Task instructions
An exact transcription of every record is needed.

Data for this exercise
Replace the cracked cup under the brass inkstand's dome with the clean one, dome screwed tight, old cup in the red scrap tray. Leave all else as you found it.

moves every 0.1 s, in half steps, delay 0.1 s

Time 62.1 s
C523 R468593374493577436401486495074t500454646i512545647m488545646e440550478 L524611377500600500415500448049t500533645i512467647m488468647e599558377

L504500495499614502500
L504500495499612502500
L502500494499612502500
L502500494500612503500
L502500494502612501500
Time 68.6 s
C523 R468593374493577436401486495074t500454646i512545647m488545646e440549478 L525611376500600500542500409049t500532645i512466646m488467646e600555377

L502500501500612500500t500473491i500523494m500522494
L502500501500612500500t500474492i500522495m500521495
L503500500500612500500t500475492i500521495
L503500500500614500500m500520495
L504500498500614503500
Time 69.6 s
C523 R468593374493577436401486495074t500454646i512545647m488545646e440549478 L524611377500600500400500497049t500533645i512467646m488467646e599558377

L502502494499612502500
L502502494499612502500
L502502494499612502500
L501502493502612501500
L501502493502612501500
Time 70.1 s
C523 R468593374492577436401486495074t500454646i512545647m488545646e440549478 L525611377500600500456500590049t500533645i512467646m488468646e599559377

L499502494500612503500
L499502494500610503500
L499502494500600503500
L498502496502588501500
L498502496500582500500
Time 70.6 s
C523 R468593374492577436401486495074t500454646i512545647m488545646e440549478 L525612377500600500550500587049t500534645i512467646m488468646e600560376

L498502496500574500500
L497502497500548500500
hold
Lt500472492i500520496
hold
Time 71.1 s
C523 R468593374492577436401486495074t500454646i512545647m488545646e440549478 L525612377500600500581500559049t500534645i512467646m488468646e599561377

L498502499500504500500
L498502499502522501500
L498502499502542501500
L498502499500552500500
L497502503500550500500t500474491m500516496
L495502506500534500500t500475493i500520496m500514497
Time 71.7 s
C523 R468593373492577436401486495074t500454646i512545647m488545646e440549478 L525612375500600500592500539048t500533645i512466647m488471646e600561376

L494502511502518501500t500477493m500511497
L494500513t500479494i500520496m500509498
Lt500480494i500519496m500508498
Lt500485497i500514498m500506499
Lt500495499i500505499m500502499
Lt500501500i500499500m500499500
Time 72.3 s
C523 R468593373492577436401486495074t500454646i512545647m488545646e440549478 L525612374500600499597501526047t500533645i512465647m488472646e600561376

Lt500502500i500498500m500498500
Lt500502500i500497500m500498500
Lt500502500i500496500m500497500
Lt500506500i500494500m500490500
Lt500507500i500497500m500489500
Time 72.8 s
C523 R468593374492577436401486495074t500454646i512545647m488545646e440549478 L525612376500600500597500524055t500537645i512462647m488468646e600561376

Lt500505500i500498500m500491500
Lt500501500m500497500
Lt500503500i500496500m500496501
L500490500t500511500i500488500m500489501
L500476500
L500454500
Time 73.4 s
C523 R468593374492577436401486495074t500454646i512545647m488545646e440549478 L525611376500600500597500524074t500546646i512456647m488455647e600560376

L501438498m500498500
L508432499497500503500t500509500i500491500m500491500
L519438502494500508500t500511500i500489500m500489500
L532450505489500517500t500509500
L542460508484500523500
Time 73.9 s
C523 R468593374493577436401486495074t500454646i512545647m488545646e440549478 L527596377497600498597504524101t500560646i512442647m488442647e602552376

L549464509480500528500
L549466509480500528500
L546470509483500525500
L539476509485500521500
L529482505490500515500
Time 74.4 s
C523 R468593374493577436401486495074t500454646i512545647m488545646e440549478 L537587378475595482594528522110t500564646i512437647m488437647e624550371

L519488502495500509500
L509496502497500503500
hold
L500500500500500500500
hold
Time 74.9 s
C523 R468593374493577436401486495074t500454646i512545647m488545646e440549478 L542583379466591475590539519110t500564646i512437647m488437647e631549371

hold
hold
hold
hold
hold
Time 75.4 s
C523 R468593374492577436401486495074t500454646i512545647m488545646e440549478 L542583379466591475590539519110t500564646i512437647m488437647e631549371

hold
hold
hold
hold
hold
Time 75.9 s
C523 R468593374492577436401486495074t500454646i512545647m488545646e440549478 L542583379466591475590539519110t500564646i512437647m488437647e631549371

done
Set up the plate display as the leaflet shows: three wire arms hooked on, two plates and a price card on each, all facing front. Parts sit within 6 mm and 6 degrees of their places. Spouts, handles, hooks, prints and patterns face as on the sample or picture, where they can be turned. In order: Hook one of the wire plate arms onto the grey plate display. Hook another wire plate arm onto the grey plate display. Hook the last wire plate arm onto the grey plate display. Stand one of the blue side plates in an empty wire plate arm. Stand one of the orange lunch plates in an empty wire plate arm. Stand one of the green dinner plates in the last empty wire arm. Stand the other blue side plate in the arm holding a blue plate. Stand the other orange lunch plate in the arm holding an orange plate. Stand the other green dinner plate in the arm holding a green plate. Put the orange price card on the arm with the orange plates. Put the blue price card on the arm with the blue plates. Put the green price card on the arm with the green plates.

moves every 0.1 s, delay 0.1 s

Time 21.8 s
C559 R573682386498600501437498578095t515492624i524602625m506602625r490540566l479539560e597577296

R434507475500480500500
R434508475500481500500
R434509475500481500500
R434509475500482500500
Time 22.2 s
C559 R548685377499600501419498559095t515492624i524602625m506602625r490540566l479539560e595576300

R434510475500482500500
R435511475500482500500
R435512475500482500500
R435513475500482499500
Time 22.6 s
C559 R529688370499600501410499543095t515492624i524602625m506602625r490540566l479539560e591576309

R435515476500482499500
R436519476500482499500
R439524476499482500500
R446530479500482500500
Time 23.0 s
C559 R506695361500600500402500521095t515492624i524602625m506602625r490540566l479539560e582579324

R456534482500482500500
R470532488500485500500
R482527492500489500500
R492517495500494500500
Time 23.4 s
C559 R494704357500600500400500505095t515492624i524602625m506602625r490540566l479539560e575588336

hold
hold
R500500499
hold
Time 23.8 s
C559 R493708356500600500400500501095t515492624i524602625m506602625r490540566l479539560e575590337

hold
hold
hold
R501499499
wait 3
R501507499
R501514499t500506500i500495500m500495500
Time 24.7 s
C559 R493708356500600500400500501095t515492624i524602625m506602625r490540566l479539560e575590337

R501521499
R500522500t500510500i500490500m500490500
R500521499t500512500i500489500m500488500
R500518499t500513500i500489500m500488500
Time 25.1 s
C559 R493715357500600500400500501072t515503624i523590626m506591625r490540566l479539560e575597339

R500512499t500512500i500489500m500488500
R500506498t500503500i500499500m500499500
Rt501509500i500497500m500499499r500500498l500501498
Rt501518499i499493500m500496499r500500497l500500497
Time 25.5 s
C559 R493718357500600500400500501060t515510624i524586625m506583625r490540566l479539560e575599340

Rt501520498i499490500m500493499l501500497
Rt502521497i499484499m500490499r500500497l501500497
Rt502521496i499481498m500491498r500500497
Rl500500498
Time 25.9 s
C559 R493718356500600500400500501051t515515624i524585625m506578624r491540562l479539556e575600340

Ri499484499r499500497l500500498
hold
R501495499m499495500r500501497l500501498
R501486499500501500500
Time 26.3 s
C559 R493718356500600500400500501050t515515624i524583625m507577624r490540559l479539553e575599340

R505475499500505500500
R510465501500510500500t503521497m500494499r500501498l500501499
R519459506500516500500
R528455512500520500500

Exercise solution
Replace the cracked cup under the brass inkstand's dome with the clean one, dome screwed tight, old cup in the red scrap tray. Leave all else as you found it.

moves every 0.1 s, in half steps, delay 0.1 s

Time 62.1 s
C523 R468593374493577436401486495074t500454646i512545647m488545646e440550478 L524611377500600500415500448049t500533645i512467647m488468647e599558377

L504500495499614502500
L504500495499612502500
L502500494499612502500
L502500494500612503500
L502500494502612501500
Time 68.6 s
C523 R468593374493577436401486495074t500454646i512545647m488545646e440549478 L525611376500600500542500409049t500532645i512466646m488467646e600555377

L502500501500612500500t500473491i500523494m500522494
L502500501500612500500t500474492i500522495m500521495
L503500500500612500500t500475492i500521495
L503500500500614500500m500520495
L504500498500614503500
Time 69.6 s
C523 R468593374493577436401486495074t500454646i512545647m488545646e440549478 L524611377500600500400500497049t500533645i512467646m488467646e599558377

L502502494499612502500
L502502494499612502500
L502502494499612502500
L501502493502612501500
L501502493502612501500
Time 70.1 s
C523 R468593374492577436401486495074t500454646i512545647m488545646e440549478 L525611377500600500456500590049t500533645i512467646m488468646e599559377

L499502494500612503500
L499502494500610503500
L499502494500600503500
L498502496502588501500
L498502496500582500500
Time 70.6 s
C523 R468593374492577436401486495074t500454646i512545647m488545646e440549478 L525612377500600500550500587049t500534645i512467646m488468646e600560376

L498502496500574500500
L497502497500548500500
hold
Lt500472492i500520496
hold
Time 71.1 s
C523 R468593374492577436401486495074t500454646i512545647m488545646e440549478 L525612377500600500581500559049t500534645i512467646m488468646e599561377

L498502499500504500500
L498502499502522501500
L498502499502542501500
L498502499500552500500
L497502503500550500500t500474491m500516496
L495502506500534500500t500475493i500520496m500514497
Time 71.7 s
C523 R468593373492577436401486495074t500454646i512545647m488545646e440549478 L525612375500600500592500539048t500533645i512466647m488471646e600561376

L494502511502518501500t500477493m500511497
L494500513t500479494i500520496m500509498
Lt500480494i500519496m500508498
Lt500485497i500514498m500506499
Lt500495499i500505499m500502499
Lt500501500i500499500m500499500
Time 72.3 s
C523 R468593373492577436401486495074t500454646i512545647m488545646e440549478 L525612374500600499597501526047t500533645i512465647m488472646e600561376

Lt500502500i500498500m500498500
Lt500502500i500497500m500498500
Lt500502500i500496500m500497500
Lt500506500i500494500m500490500
Lt500507500i500497500m500489500
Time 72.8 s
C523 R468593374492577436401486495074t500454646i512545647m488545646e440549478 L525612376500600500597500524055t500537645i512462647m488468646e600561376

Lt500505500i500498500m500491500
Lt500501500m500497500
Lt500503500i500496500m500496501
L500490500t500511500i500488500m500489501
L500476500
L500454500
Time 73.4 s
C523 R468593374492577436401486495074t500454646i512545647m488545646e440549478 L525611376500600500597500524074t500546646i512456647m488455647e600560376

L501438498m500498500
L508432499497500503500t500509500i500491500m500491500
L519438502494500508500t500511500i500489500m500489500
L532450505489500517500t500509500
L542460508484500523500
Time 73.9 s
C523 R468593374493577436401486495074t500454646i512545647m488545646e440549478 L527596377497600498597504524101t500560646i512442647m488442647e602552376

L549464509480500528500
L549466509480500528500
L546470509483500525500
L539476509485500521500
L529482505490500515500
Time 74.4 s
C523 R468593374493577436401486495074t500454646i512545647m488545646e440549478 L537587378475595482594528522110t500564646i512437647m488437647e624550371

L519488502495500509500
L509496502497500503500
hold
L500500500500500500500
hold
Time 74.9 s
C523 R468593374493577436401486495074t500454646i512545647m488545646e440549478 L542583379466591475590539519110t500564646i512437647m488437647e631549371

hold
hold
hold
hold
hold
Time 75.4 s
C523 R468593374492577436401486495074t500454646i512545647m488545646e440549478 L542583379466591475590539519110t500564646i512437647m488437647e631549371

hold
hold
hold
hold
hold
Time 75.9 s
C523 R468593374492577436401486495074t500454646i512545647m488545646e440549478 L542583379466591475590539519110t500564646i512437647m488437647e631549371

done
Set up the plate display as the leaflet shows: three wire arms hooked on, two plates and a price card on each, all facing front. Parts sit within 6 mm and 6 degrees of their places. Spouts, handles, hooks, prints and patterns face as on the sample or picture, where they can be turned. In order: Hook one of the wire plate arms onto the grey plate display. Hook another wire plate arm onto the grey plate display. Hook the last wire plate arm onto the grey plate display. Stand one of the blue side plates in an empty wire plate arm. Stand one of the orange lunch plates in an empty wire plate arm. Stand one of the green dinner plates in the last empty wire arm. Stand the other blue side plate in the arm holding a blue plate. Stand the other orange lunch plate in the arm holding an orange plate. Stand the other green dinner plate in the arm holding a green plate. Put the orange price card on the arm with the orange plates. Put the blue price card on the arm with the blue plates. Put the green price card on the arm with the green plates.

moves every 0.1 s, delay 0.1 s

Time 21.8 s
C559 R573682386498600501437498578095t515492624i524602625m506602625r490540566l479539560e597577296

R434507475500480500500
R434508475500481500500
R434509475500481500500
R434509475500482500500
Time 22.2 s
C559 R548685377499600501419498559095t515492624i524602625m506602625r490540566l479539560e595576300

R434510475500482500500
R435511475500482500500
R435512475500482500500
R435513475500482499500
Time 22.6 s
C559 R529688370499600501410499543095t515492624i524602625m506602625r490540566l479539560e591576309

R435515476500482499500
R436519476500482499500
R439524476499482500500
R446530479500482500500
Time 23.0 s
C559 R506695361500600500402500521095t515492624i524602625m506602625r490540566l479539560e582579324

R456534482500482500500
R470532488500485500500
R482527492500489500500
R492517495500494500500
Time 23.4 s
C559 R494704357500600500400500505095t515492624i524602625m506602625r490540566l479539560e575588336

hold
hold
R500500499
hold
Time 23.8 s
C559 R493708356500600500400500501095t515492624i524602625m506602625r490540566l479539560e575590337

hold
hold
hold
R501499499
wait 3
R501507499
R501514499t500506500i500495500m500495500
Time 24.7 s
C559 R493708356500600500400500501095t515492624i524602625m506602625r490540566l479539560e575590337

R501521499
R500522500t500510500i500490500m500490500
R500521499t500512500i500489500m500488500
R500518499t500513500i500489500m500488500
Time 25.1 s
C559 R493715357500600500400500501072t515503624i523590626m506591625r490540566l479539560e575597339

R500512499t500512500i500489500m500488500
R500506498t500503500i500499500m500499500
Rt501509500i500497500m500499499r500500498l500501498
Rt501518499i499493500m500496499r500500497l500500497
Time 25.5 s
C559 R493718357500600500400500501060t515510624i524586625m506583625r490540566l479539560e575599340

Rt501520498i499490500m500493499l501500497
Rt502521497i499484499m500490499r500500497l501500497
Rt502521496i499481498m500491498r500500497
Rl500500498
Time 25.9 s
C559 R493718356500600500400500501051t515515624i524585625m506578624r491540562l479539556e575600340

Ri499484499r499500497l500500498
hold
R501495499m499495500r500501497l500501498
R501486499500501500500
Time 26.3 s
C559 R493718356500600500400500501050t515515624i524583625m507577624r490540559l479539553e575599340

R505475499500505500500
R510465501500510500500t503521497m500494499r500501498l500501499
R519459506500516500500
R528455512500520500500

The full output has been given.